Perhaps I had gone too far. Squinting with his grief-swollen eyes was the man's way of stopping his tears. He left my office as lopsidedly as he had entered.

Marlene said, "So, what about the flowers?"

"Try again later."

I resumed my story. I wrote four lines: Miss Thrall was still in the elevator, peering at the strange color of the guest's eyes, seeing jaundice, perhaps kidney failure. How I hated to invent.
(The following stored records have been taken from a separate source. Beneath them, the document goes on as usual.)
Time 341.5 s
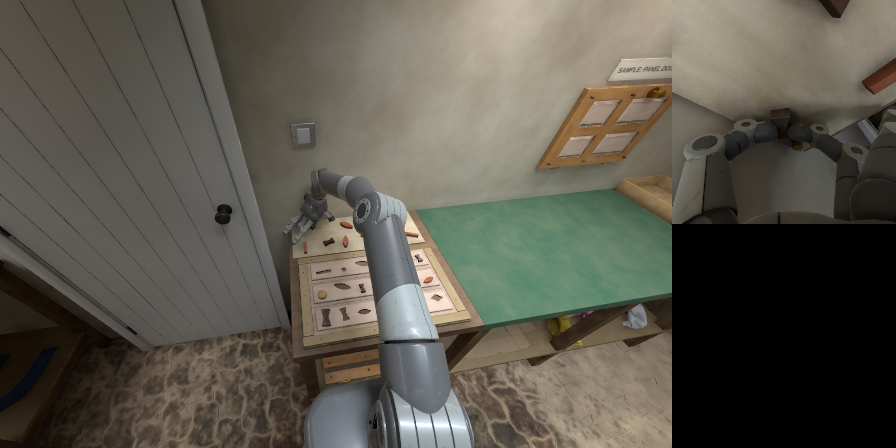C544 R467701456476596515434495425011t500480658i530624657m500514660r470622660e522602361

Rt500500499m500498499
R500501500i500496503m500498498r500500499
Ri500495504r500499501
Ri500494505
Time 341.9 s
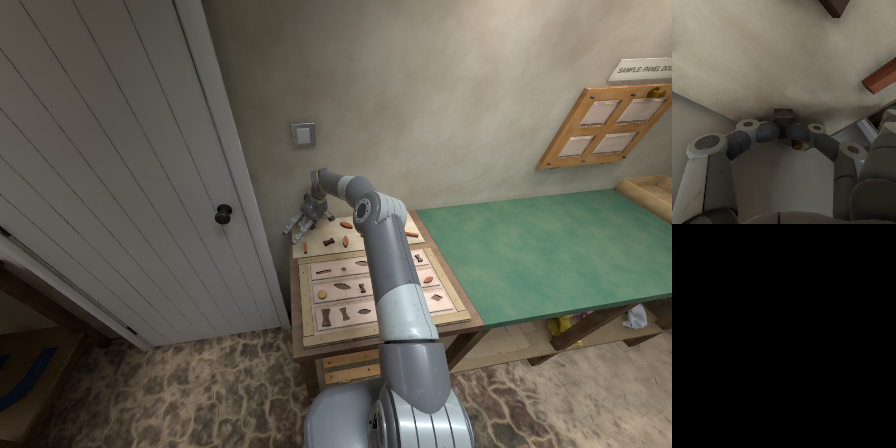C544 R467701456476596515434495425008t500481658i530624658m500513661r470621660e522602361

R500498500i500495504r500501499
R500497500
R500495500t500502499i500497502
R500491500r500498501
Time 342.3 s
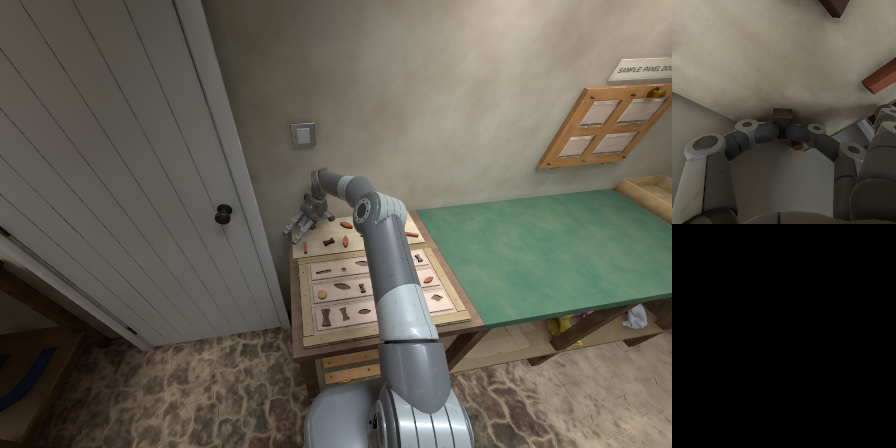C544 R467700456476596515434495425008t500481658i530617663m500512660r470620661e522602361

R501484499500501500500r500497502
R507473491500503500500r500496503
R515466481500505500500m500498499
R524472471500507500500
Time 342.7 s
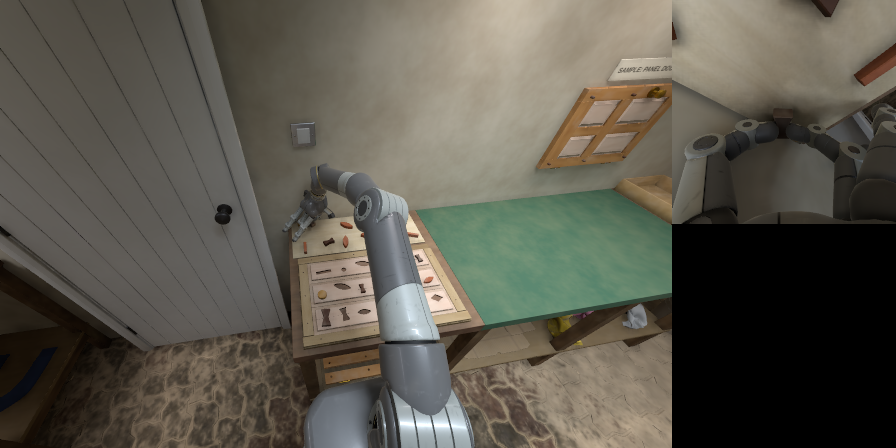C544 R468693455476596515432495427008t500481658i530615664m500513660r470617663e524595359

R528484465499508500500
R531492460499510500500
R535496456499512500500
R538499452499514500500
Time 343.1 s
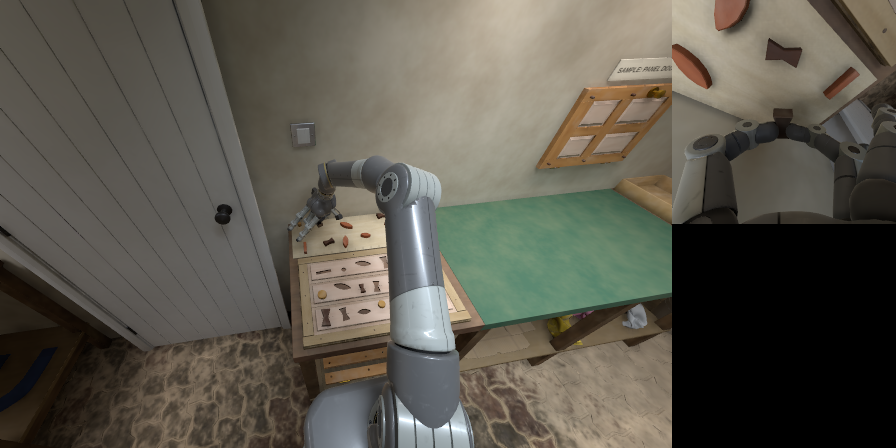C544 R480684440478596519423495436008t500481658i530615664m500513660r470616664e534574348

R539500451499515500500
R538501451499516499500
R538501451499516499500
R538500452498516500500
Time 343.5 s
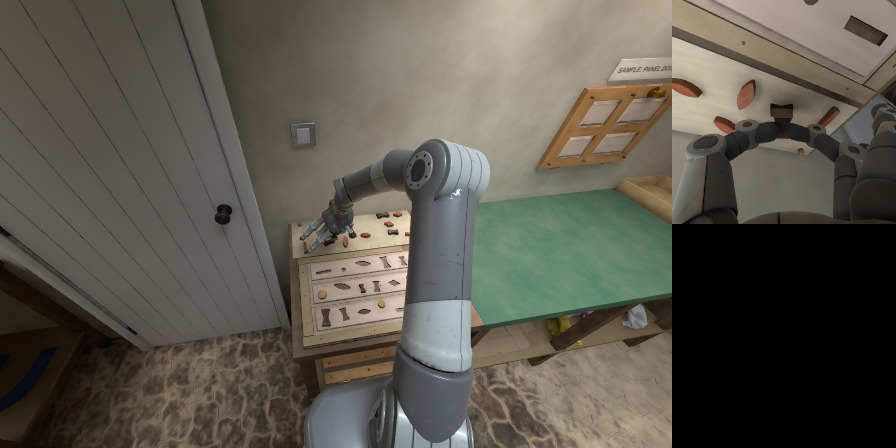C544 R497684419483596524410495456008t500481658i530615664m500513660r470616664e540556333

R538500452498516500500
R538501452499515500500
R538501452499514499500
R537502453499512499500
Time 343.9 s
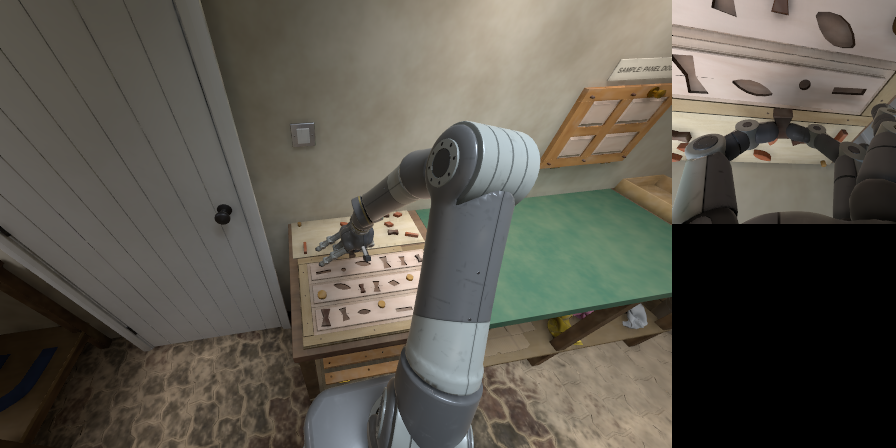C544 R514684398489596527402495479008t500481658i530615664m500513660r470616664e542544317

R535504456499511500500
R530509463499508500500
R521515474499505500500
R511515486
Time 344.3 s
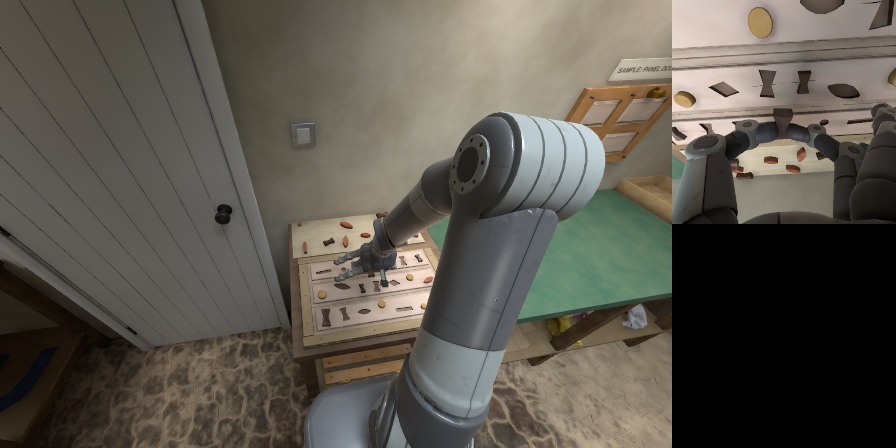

I got no further. The stink-eye couple I had banished from the pool were now making so much noise in their room that guests down the hall from them were complaining. I put my story away — the two paragraphs, the borrowed title; hardly a story — and went upstairs. There was no sign

on the doorknob of the noisy motorcyclists' room, but something else caught my eye. They were next door to Miss Thrall's room. She had not complained of the noise. Her sign was still hung as Marlene had said, but there was a more telling sign of trouble: two newspapers lay stacked in front of the door. That meant she had not left the room for two days. This, in sunny Honolulu, was unthinkable.

I used my master key and saw her motionless in bed as soon as I entered. She was dead, already ripe. There seemed to be drug paraphernalia on her bedside table. There was no note. Dr. Miyazawa, Buddy's doctor, said she had given herself an overdose of insulin. It was the most efficient way of taking your life. She had to have been a doctor or nurse herself, Doctor Kim was saying in my office, as I put my tiny fragment of a story aside and Wrote my shocking statement for the police.